Elizabeth Mary Wilkinson

Elizabeth Mary Wilkinson FBA (1909–2001) was an English scholar of German literature and culture.

Life

Wilkinson was born in Keighley, Yorkshire, on 17 September 1909, and educated at Whalley Range High School in Manchester.[1] She began studying German in 1929 at Bedford College, London, and took a Diploma in Education at Oxford in 1933.[1] After teaching at schools in Clapham and Southampton became a research student under Edna Purdie. In 1943 she obtained a doctorate from the University of London, with a thesis on Johann Elias Schlegel.[2]

Wilkinson briefly worked as an ambulance driver during the Second World War, and taught German at the relocated University College London department in Aberystwyth.[1] She collaborated closely with L. A. Willoughby throughout the 1940s and 1950s. She delivered the Taylorian Lecture in Oxford in 1959.[3] In 1961 she was appointed Professor of German at University College London, delivering her inaugural lecture on 25 October 1962.[4]

She was elected to the British Academy in 1972.[1] She retired in 1976, and a Festschrift was published in her honour in 1978, under the title Tradition and Creation.[1]

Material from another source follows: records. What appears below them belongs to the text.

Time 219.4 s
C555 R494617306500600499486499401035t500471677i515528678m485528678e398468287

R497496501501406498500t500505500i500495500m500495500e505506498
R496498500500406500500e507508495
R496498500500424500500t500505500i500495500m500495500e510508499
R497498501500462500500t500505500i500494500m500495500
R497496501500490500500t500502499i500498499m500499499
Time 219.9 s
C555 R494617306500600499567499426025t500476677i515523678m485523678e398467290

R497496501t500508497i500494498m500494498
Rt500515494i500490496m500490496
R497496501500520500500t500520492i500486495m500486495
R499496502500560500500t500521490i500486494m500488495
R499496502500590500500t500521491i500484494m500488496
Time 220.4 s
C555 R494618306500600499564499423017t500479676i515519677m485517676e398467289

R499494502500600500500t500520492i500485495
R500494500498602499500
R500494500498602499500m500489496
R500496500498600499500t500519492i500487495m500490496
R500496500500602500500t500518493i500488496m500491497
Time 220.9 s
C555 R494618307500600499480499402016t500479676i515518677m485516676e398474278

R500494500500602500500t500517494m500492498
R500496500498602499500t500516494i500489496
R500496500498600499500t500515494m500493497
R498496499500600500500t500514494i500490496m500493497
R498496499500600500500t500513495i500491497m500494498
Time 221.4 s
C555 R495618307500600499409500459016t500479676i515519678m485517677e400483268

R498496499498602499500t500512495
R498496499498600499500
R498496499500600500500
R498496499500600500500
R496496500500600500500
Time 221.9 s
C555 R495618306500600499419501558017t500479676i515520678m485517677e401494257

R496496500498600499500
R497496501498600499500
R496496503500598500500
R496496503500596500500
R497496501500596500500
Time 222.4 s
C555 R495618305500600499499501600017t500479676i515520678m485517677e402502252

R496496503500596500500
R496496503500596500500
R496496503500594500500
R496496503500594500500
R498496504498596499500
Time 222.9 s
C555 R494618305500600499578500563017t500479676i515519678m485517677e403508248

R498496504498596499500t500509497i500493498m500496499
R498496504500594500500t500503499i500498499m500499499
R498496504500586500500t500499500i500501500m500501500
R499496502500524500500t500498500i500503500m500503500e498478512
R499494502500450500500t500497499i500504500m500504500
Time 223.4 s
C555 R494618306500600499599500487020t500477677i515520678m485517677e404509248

She died on 2 January 2001.[1]

Publications

  • Schiller, Kabale und Liebe, edited by Elizabeth M. Wilkinson and L. A. Willoughby (1944)
  • Johann Elias Schlegel: A German Pioneer in Aesthetics (1945)
  • Goethe's Conception of Form (1951)
  • Goethe: Poet and Thinker (1962)
  • Goethe Revisited: A Collection of Essays, edited by Elizabeth Mary Wilkinson (1984)

References

  1. R. H. Stephenson. "Elizabeth Mary Wilkinson 1909–2001" (PDF). British Academy.
  2. Elizabeth M. Wilkinson, "A critical study of Johann Elias Schlegel's aesthetic and dramatic theory", PhD Thesis, University of London, 1943.
  3. Elizabeth Mary Wilkinson, Schiller: Poet or Philosopher? Special Taylorian lecture delivered 17 November 1959 (1961).